Как бы то ни было современность классики – это прежде всего проявление нищеты. Говоря о современности классики, ее по существу обедняют, а не превозносят, как можно было бы сперва подумать, поскольку определенное узкое прочтение текста при таком подходе начинает доминировать над многоплановым, которое включает в себя и исторически синхронные, игнорируемые при таком раскладе вещи.
То есть нехватка современных текстов стимулирует обеднение литературы в целом. Прошлые достижения лишаются надлежащего им всестороннего прочтения и превращаются в мостки по которым мы шагаем… куда? Получается в никуда, раз современная эпоха не описана, не может стать прошлым, шедевром и т.д. для будущей литературы.
Но все это меркнет перед постоянно задаваемым вопросом, заслоняющим эти тонкости. Как писать о современности?
В принципе, это вопрос десятый по отношению к тому, что автор собрался написать. Тут определиться бы сперва с содержанием. Многочисленные попытки имитировать сегодня формально и графически, через вливания блогерского стиля, эксперименты с воспроизводством электронных писем и сообщений, эсэмэсок смотрятся жалко, это мимесис низшего пошиба, не передающий дух времени.

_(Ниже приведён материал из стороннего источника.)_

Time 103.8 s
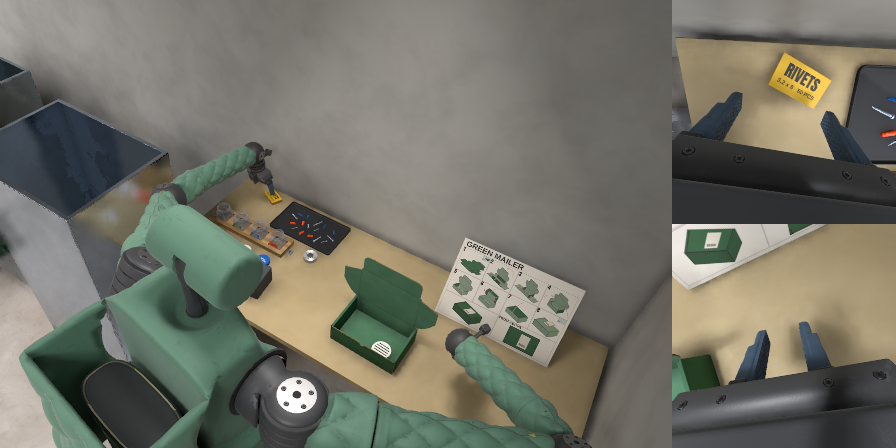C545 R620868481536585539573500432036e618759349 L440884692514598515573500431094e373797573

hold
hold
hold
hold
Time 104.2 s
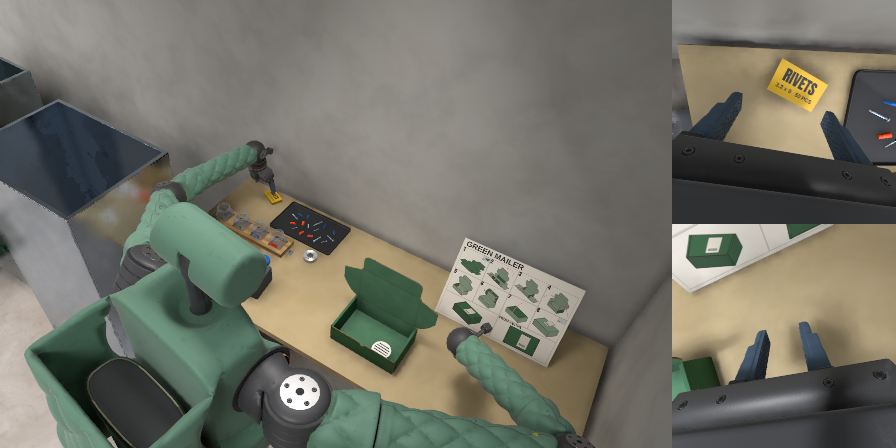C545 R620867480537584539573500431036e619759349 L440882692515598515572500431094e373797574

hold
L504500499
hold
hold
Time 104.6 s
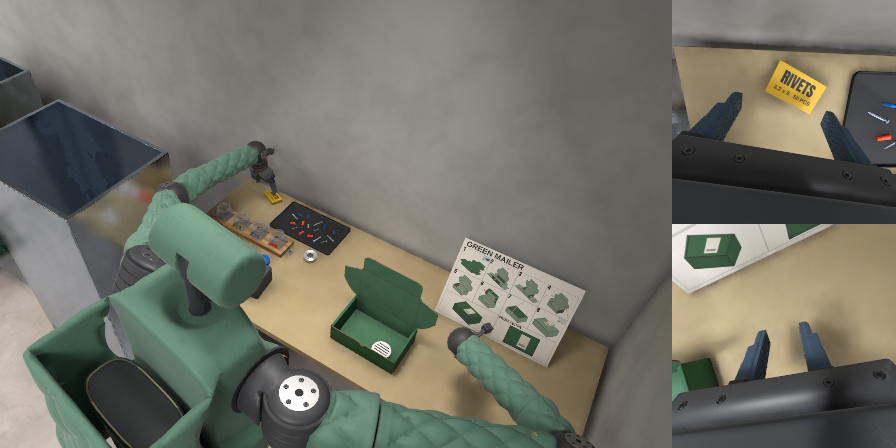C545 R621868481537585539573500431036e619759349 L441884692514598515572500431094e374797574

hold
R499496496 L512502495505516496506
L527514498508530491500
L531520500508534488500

А ведь для того, чтоб писать о современности слишком многого не надо. Можно перечислить: искренность, жизненный опыт, ум и мировоззрение (любое, но желательно теоретически подкованное), плюрализм, тенденциозность (не в смысле предубежденности, а в смысле способности видеть тенденции, или хотя бы предполагать, что за деревьями есть лес), практичность и проективность, наконец, неравнодушие и хоть какая-то система ценностей и ориентиров кроме корыта и вымени, к которому бы получше присосаться.
Никто не знает что такое современность. Определить ее сложно. Она сильно большая.
Так это здорово. Сколько пространства для творчества, такое поле для деятельности. Почему царит траур и столько серьезных лиц?
Картину современности еще надо составить, да она и сама еще не сложилась в нечто внятное, потому что мы ничего для этого не сделали. А иначе зачем литература? Ее дело творчество, созидание, а не списывание по образцу.